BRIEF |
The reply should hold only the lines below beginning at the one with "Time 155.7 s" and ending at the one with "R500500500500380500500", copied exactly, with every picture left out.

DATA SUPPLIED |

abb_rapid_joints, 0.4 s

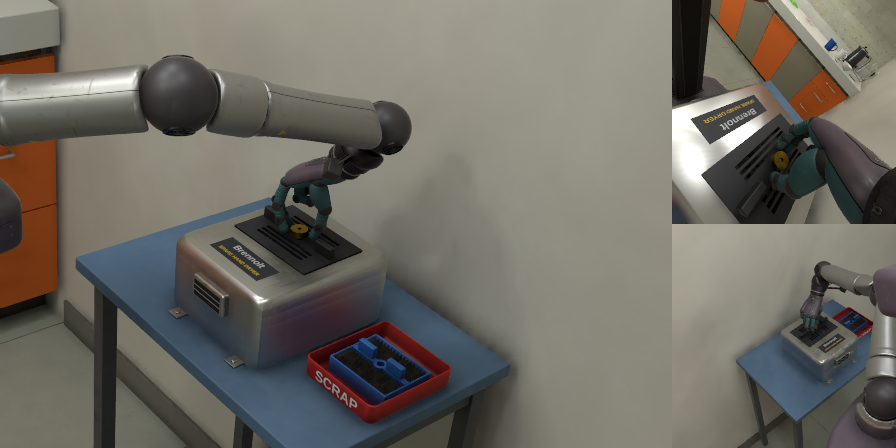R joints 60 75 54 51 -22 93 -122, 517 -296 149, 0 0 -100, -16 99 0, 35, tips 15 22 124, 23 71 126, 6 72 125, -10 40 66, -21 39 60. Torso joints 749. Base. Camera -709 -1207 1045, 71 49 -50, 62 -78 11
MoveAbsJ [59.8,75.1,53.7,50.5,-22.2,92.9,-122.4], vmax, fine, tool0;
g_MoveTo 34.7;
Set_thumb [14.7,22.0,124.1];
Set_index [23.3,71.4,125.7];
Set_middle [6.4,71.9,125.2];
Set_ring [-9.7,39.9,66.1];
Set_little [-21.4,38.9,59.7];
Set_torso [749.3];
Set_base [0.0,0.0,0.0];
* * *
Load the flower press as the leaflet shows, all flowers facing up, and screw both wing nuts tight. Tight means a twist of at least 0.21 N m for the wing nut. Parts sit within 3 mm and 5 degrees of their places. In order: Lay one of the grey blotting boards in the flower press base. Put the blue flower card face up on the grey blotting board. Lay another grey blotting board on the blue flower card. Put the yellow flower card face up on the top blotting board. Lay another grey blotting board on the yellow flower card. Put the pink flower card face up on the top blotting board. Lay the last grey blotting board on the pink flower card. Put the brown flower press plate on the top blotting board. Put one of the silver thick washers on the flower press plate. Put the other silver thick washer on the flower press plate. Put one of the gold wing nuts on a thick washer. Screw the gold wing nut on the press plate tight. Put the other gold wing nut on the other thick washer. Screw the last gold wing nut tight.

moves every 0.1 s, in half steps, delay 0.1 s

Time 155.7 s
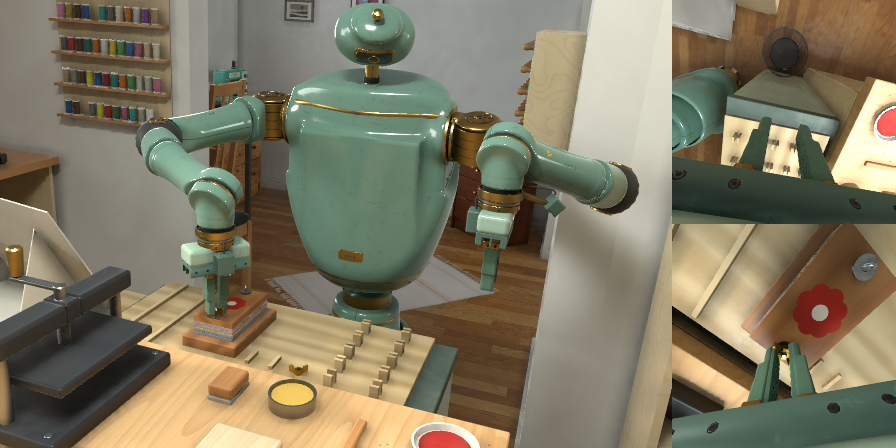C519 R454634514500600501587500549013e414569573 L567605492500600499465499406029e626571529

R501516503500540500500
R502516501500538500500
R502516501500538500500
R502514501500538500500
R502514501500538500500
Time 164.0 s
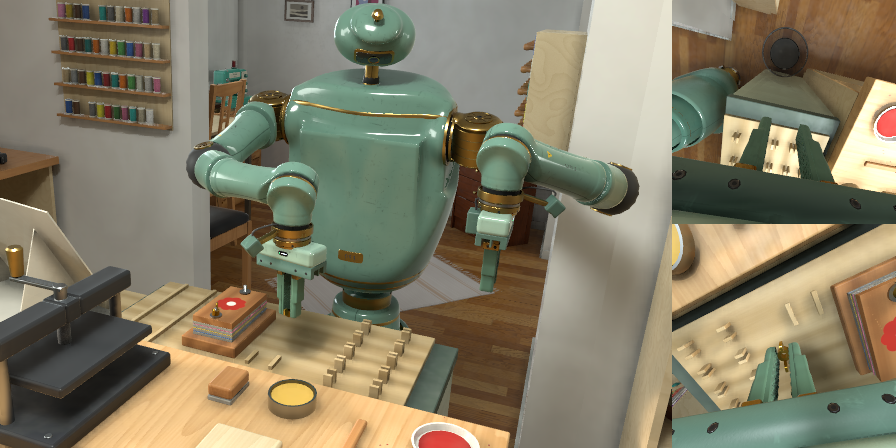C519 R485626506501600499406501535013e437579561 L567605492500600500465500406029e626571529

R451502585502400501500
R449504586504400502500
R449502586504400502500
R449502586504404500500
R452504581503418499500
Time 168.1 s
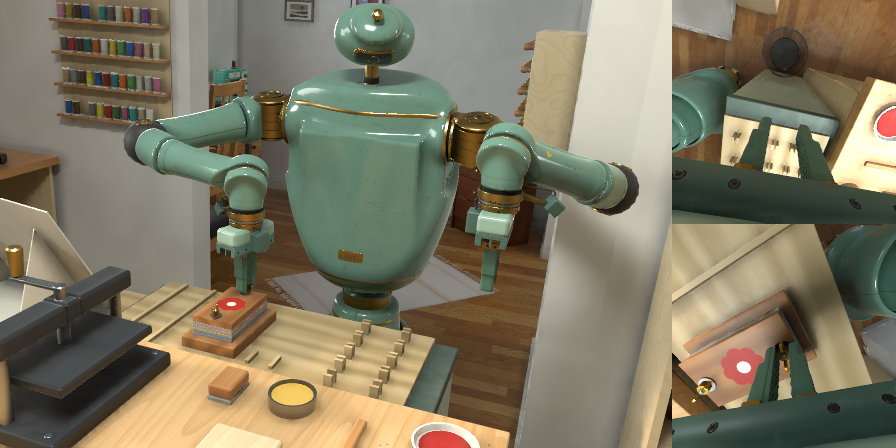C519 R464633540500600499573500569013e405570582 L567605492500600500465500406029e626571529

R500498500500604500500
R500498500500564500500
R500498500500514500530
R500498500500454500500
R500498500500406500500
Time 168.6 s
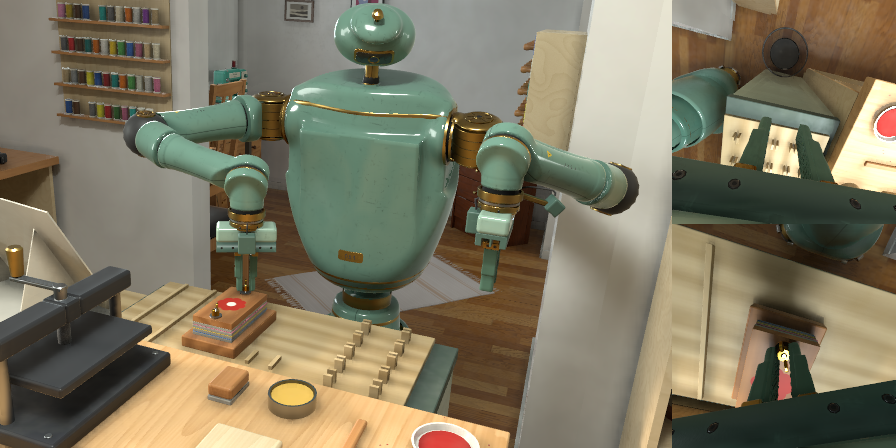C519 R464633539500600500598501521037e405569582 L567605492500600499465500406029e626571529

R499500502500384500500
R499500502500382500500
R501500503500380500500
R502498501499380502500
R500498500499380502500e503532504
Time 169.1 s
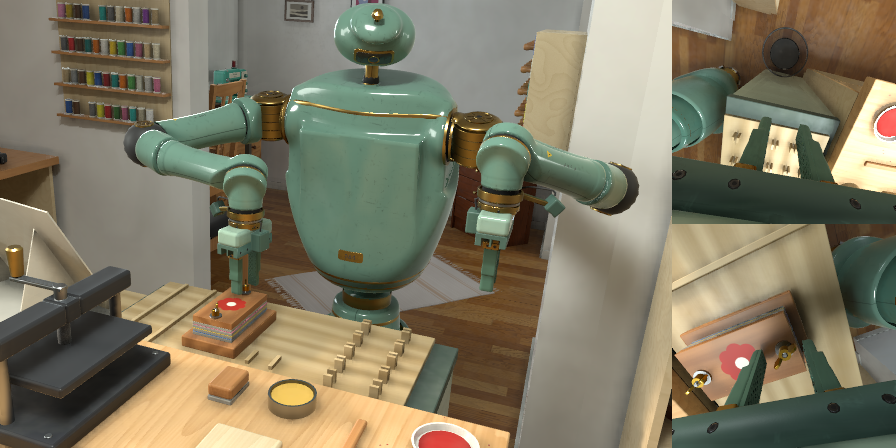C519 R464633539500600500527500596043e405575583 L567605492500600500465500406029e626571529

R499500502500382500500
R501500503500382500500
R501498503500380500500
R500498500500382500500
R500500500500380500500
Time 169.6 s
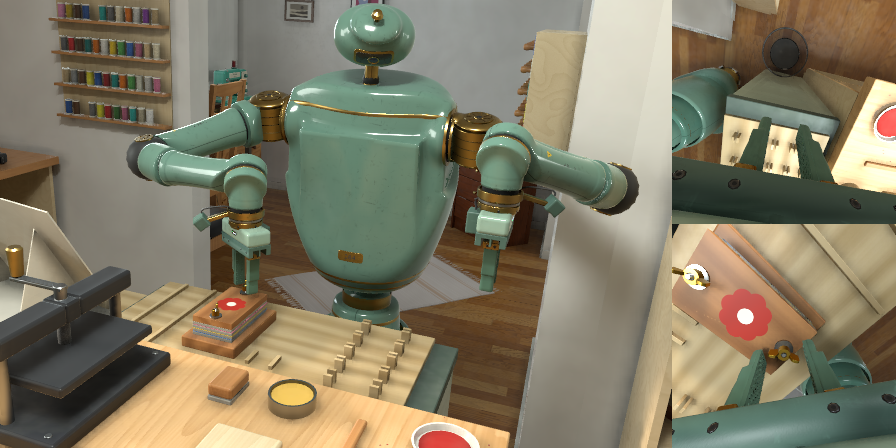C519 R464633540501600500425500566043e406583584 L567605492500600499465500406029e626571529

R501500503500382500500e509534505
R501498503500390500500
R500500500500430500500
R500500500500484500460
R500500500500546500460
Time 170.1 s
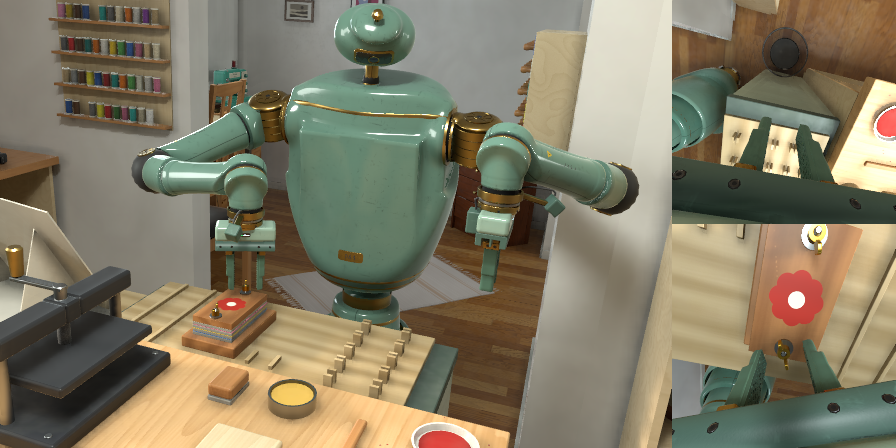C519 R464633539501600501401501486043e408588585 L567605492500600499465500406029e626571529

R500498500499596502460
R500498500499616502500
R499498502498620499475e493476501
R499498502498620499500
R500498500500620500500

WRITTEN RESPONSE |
Time 155.7 s
C519 R454634514500600501587500549013e414569573 L567605492500600499465499406029e626571529

R501516503500540500500
R502516501500538500500
R502516501500538500500
R502514501500538500500
R502514501500538500500
Time 164.0 s
C519 R485626506501600499406501535013e437579561 L567605492500600500465500406029e626571529

R451502585502400501500
R449504586504400502500
R449502586504400502500
R449502586504404500500
R452504581503418499500
Time 168.1 s
C519 R464633540500600499573500569013e405570582 L567605492500600500465500406029e626571529

R500498500500604500500
R500498500500564500500
R500498500500514500530
R500498500500454500500
R500498500500406500500
Time 168.6 s
C519 R464633539500600500598501521037e405569582 L567605492500600499465500406029e626571529

R499500502500384500500
R499500502500382500500
R501500503500380500500
R502498501499380502500
R500498500499380502500e503532504
Time 169.1 s
C519 R464633539500600500527500596043e405575583 L567605492500600500465500406029e626571529

R499500502500382500500
R501500503500382500500
R501498503500380500500
R500498500500382500500
R500500500500380500500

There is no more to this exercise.